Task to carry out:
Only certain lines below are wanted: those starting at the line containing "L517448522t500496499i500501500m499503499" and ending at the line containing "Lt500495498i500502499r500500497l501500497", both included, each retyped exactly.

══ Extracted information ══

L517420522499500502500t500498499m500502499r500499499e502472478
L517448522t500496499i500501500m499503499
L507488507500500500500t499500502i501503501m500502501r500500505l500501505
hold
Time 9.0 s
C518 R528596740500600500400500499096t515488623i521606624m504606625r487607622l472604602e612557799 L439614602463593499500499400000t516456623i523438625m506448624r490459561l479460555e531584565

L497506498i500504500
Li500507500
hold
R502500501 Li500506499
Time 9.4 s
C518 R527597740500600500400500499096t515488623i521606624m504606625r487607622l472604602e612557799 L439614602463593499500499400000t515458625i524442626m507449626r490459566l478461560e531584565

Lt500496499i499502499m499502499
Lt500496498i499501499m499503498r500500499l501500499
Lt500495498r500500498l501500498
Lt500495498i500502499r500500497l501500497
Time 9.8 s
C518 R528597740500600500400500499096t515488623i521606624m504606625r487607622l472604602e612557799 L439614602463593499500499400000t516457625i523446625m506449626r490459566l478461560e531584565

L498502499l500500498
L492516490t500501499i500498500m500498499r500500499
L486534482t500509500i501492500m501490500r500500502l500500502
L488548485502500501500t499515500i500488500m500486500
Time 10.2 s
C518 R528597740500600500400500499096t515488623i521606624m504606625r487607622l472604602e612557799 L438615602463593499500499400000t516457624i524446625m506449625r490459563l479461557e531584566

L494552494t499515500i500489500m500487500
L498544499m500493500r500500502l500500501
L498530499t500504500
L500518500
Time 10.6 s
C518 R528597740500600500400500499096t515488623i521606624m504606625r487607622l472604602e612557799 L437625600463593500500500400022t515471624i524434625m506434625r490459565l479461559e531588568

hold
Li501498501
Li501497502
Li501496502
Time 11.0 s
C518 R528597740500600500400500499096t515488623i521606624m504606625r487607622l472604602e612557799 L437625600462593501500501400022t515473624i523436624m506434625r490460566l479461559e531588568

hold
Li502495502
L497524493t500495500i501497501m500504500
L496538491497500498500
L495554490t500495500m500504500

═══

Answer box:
L517448522t500496499i500501500m499503499
L507488507500500500500t499500502i501503501m500502501r500500505l500501505
hold
Time 9.0 s
C518 R528596740500600500400500499096t515488623i521606624m504606625r487607622l472604602e612557799 L439614602463593499500499400000t516456623i523438625m506448624r490459561l479460555e531584565

L497506498i500504500
Li500507500
hold
R502500501 Li500506499
Time 9.4 s
C518 R527597740500600500400500499096t515488623i521606624m504606625r487607622l472604602e612557799 L439614602463593499500499400000t515458625i524442626m507449626r490459566l478461560e531584565

Lt500496499i499502499m499502499
Lt500496498i499501499m499503498r500500499l501500499
Lt500495498r500500498l501500498
Lt500495498i500502499r500500497l501500497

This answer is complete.